Zazdrość w interesach korzyścią dla klienta

Jeszcze całkiem niedawno Theresa May, podobnie Nigel Farage, zapewniali w swoich wystąpieniach żarliwie o lojalności i partnerstwie ze Stanami Zjednoczonymi. Aż tu nagle, niczym między dwojgiem zakochanych pojawił się ten trzeci.

https://www.youtube.com/watch?v=lld7I4NeBr8

Bezpardonowa, jak zwykle walka o prymat, a ściślej eliminacja wszelkiej konkurencji wobec firm amerykańskich objawiła się żądaniem Donalda Trumpa o wycofanie produktu chińskiego konkurenta – Huawei. Potem przyszła seria kompromitacji wypowiedziami mało dyplomatycznymi. Niemal równolegle zaistniał kolejny zgrzyt w postaci braku zgody strony brytyjskiej na import chlorowanych kurczaków amerykańskich i produktów farmaceutycznych.

Chińczycy przezornie przygotowali się na okoliczność twardej walki o rynek i zaproponowali, że gotowi są wyposażyć swoje telefony w system zabezpieczający przed szpiegowaniem, będącym właściwością stosowaną przez Google i Apple. Jako gwarancję tej deklaracji Chińczycy gotowi są podpisać umowę z rządem Wielkiej Brytanii.
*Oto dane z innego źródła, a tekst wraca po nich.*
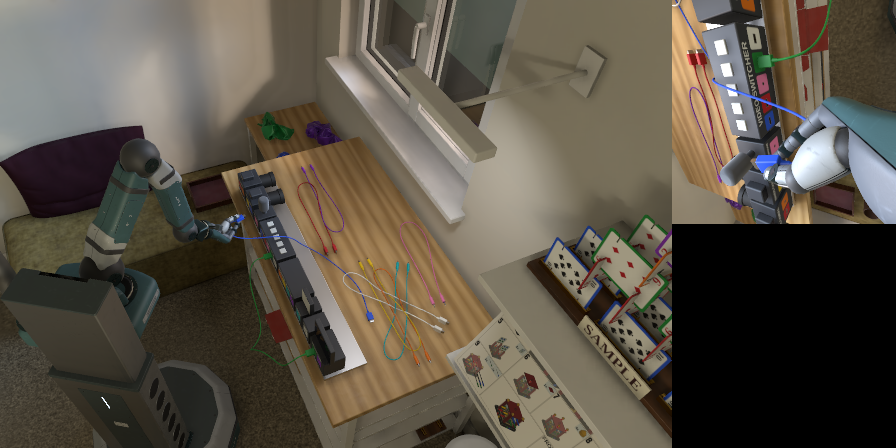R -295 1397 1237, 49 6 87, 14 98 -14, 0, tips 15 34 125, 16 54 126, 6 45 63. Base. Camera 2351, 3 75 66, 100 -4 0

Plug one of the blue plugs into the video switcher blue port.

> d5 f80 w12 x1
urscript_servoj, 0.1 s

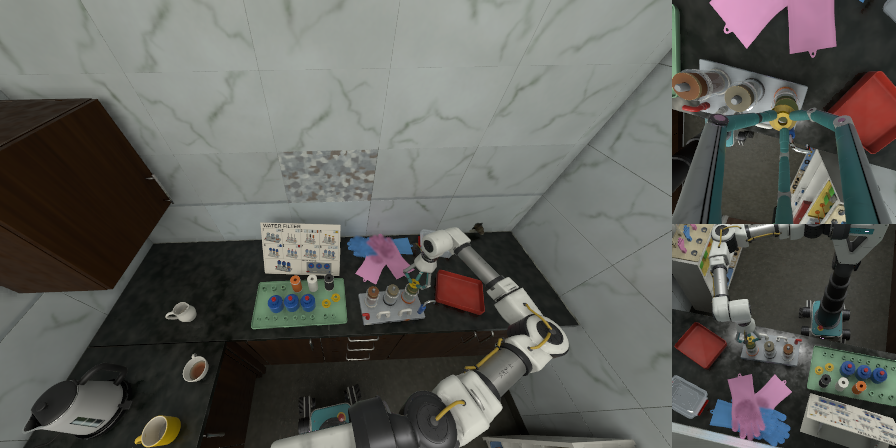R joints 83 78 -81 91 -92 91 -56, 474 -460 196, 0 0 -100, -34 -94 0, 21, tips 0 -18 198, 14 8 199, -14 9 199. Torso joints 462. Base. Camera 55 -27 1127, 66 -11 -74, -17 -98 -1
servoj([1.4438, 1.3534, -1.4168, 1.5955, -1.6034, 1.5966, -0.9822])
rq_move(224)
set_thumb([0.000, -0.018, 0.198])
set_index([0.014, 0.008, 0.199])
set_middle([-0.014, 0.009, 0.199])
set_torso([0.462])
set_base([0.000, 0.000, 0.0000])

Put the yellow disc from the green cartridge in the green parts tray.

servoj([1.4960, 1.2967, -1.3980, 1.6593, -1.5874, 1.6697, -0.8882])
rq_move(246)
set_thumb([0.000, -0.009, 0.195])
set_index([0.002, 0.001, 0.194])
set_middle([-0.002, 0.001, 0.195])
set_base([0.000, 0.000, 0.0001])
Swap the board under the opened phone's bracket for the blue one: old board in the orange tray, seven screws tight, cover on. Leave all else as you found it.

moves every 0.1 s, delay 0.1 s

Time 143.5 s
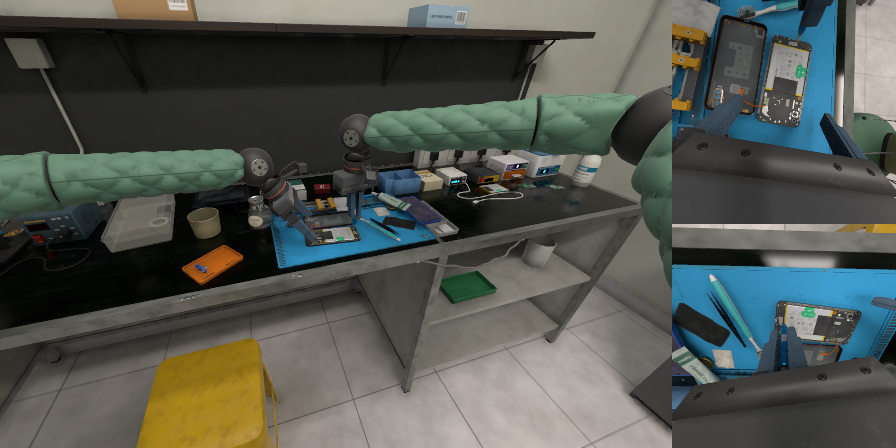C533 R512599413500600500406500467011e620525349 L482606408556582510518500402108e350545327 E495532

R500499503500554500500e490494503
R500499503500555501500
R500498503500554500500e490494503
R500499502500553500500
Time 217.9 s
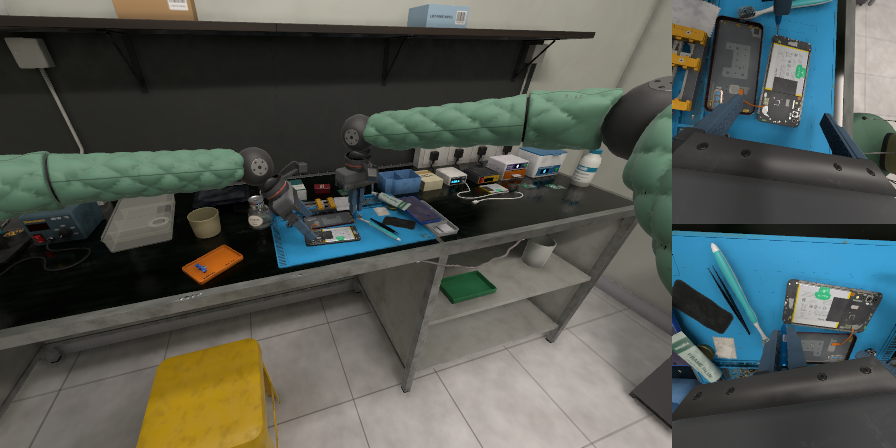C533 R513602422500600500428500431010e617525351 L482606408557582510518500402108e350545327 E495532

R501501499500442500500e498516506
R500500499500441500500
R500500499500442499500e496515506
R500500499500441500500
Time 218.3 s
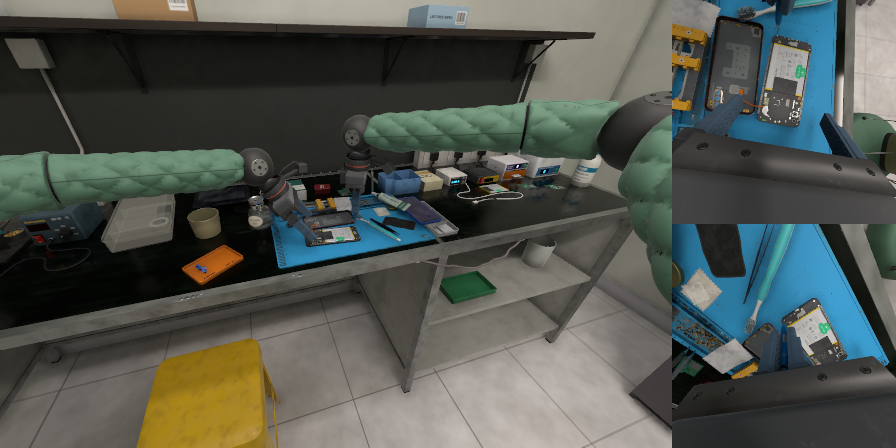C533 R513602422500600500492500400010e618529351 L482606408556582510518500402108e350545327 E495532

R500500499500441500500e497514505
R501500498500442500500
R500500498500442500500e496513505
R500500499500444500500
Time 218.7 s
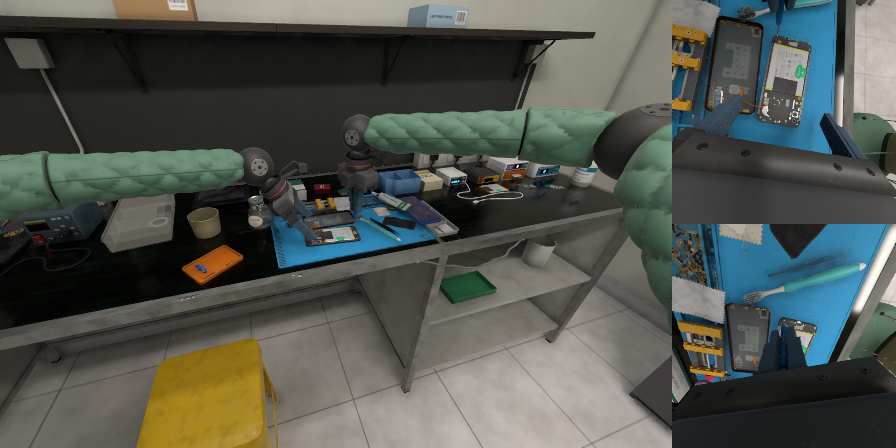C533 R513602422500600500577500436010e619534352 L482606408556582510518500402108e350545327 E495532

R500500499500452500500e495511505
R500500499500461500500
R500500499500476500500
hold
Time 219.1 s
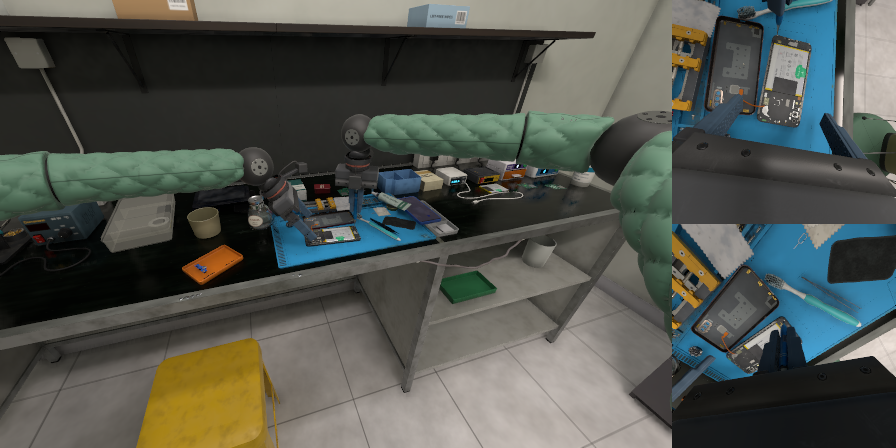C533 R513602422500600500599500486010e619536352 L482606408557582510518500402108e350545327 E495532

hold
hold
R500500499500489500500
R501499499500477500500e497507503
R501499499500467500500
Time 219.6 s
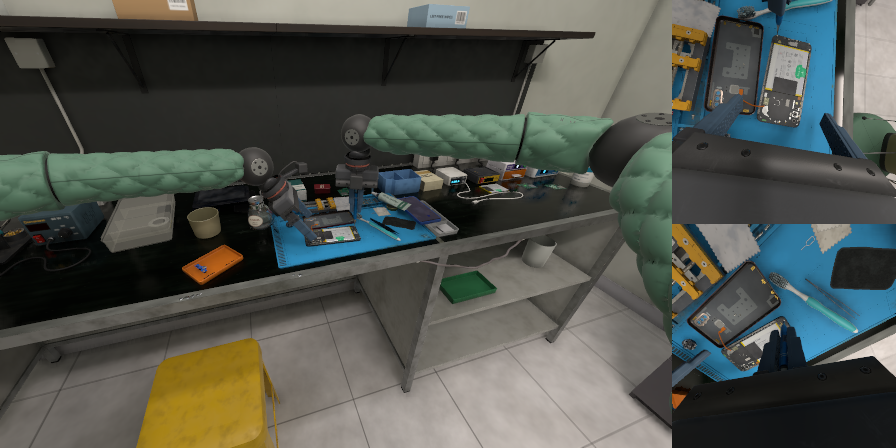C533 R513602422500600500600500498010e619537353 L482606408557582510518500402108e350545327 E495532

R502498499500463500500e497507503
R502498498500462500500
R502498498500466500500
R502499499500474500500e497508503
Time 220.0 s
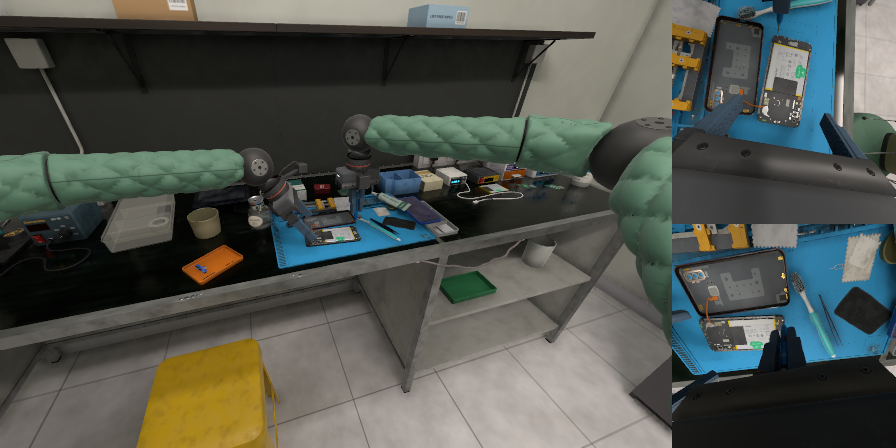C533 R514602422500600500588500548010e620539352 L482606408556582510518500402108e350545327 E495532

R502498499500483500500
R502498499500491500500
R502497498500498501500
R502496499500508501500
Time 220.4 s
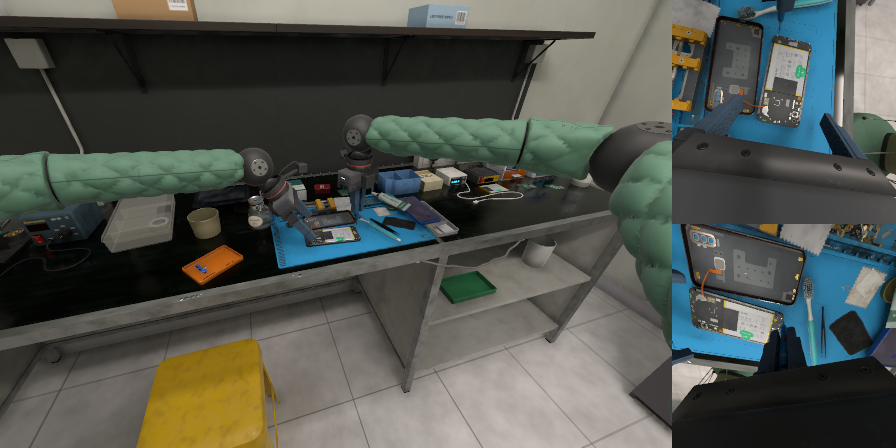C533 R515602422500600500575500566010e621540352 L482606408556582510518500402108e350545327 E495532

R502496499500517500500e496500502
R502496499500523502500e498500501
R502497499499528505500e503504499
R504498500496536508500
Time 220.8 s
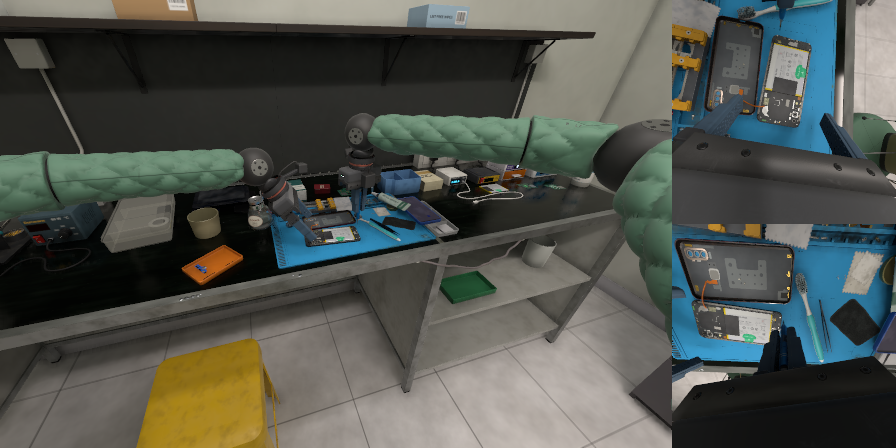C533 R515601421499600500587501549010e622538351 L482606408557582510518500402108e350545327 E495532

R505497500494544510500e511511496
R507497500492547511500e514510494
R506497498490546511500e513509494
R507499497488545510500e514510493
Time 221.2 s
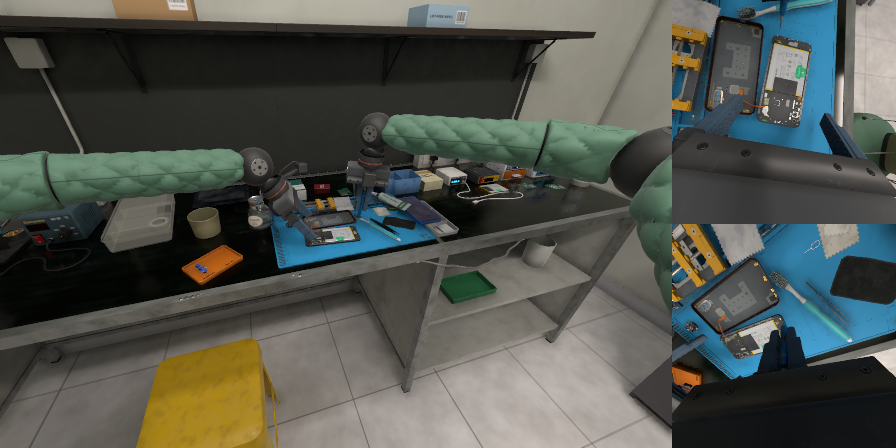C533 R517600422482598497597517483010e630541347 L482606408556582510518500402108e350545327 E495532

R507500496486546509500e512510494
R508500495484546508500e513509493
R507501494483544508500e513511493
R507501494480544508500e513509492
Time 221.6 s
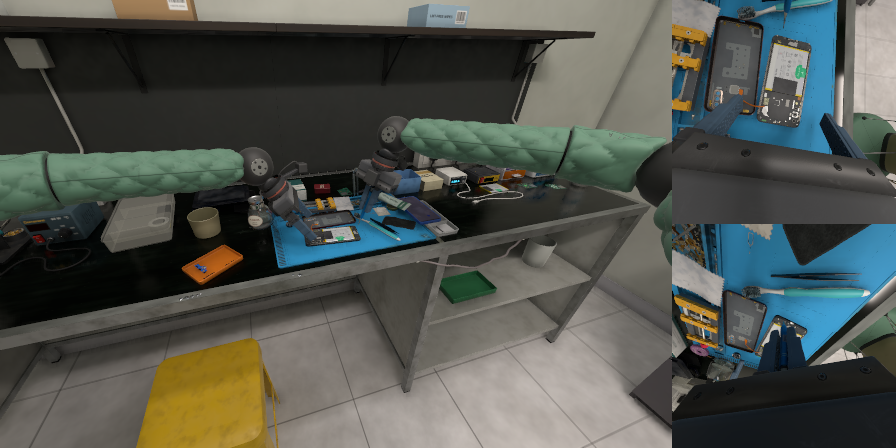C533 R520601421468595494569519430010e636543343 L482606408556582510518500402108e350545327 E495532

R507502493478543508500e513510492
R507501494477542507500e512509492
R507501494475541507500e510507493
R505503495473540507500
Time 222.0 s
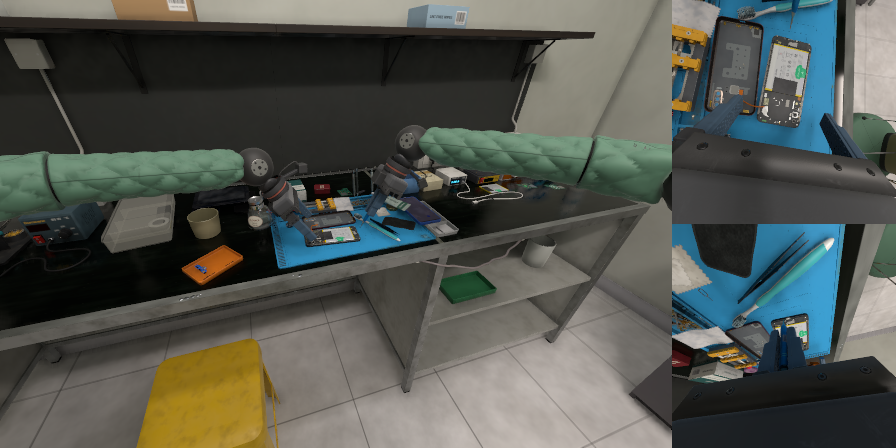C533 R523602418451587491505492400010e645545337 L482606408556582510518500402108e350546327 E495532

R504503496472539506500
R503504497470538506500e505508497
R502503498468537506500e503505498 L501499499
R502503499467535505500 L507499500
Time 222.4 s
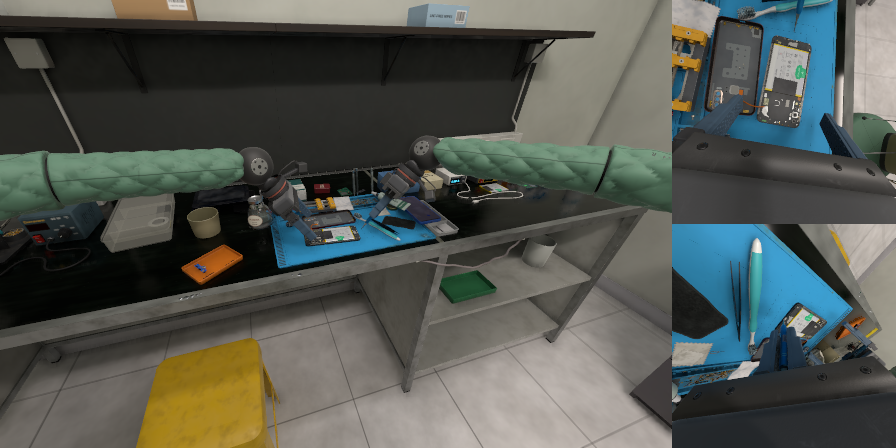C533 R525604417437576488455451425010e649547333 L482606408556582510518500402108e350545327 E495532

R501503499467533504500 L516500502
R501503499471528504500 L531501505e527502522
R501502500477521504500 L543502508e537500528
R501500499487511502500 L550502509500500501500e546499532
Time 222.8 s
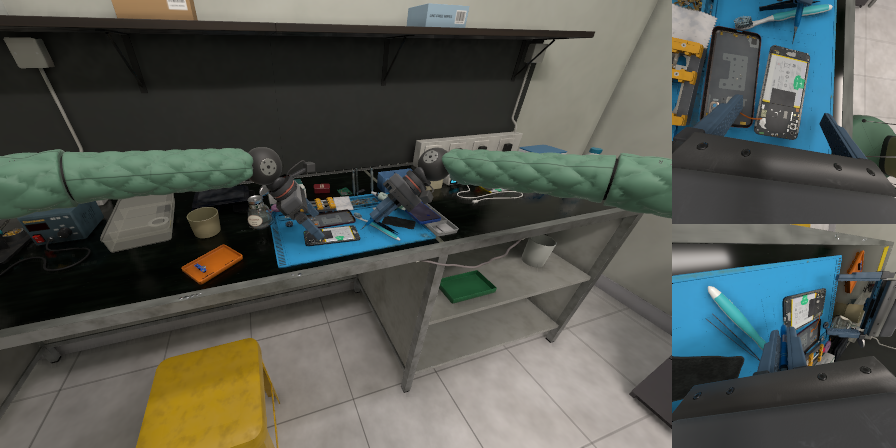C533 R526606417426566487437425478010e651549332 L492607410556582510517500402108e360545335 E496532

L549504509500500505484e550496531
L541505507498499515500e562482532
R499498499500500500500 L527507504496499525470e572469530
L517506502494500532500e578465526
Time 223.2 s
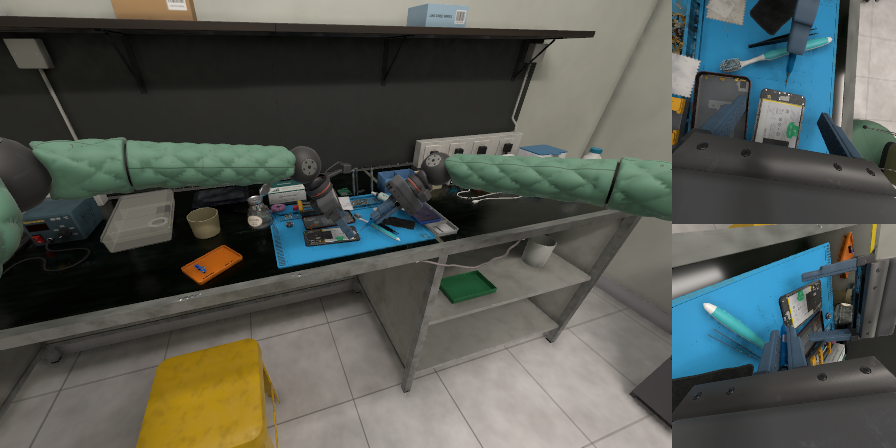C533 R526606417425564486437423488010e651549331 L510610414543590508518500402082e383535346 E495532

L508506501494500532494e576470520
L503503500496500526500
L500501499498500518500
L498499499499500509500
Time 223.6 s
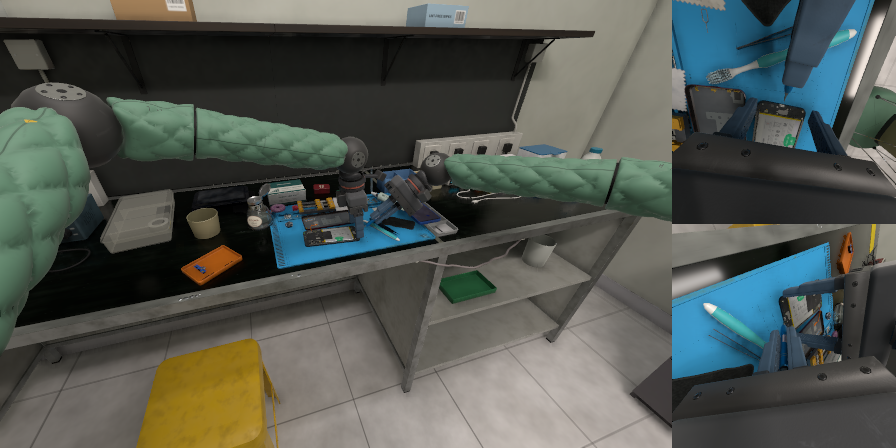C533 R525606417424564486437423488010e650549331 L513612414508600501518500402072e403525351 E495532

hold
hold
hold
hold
https://www.youtube.com/watch?v=OEzTAueVEgQ

Rząd (jeszcze wielkiej) Brytanii upewnił się, czy amerykańskie firmy akceptują podpisanie takiej umowy. Tego nie znoszą Amerykanie, oni kochają być numerem 1 i mieć wyłączność, choć wszystkim zalecają konkurencyjność i dywersyfikację. Partner za oceanem dostał czarną polewkę, ale zapewnił, że Brytania pożałuje.

Chiński partner wzmocnił swoją pozycję na rynku europejskim. Ciekawe czy Brytania wycofa w tej sytuacji swoje tankowce z Cieśniny Ormuz łagodząc konflikt z Iranem.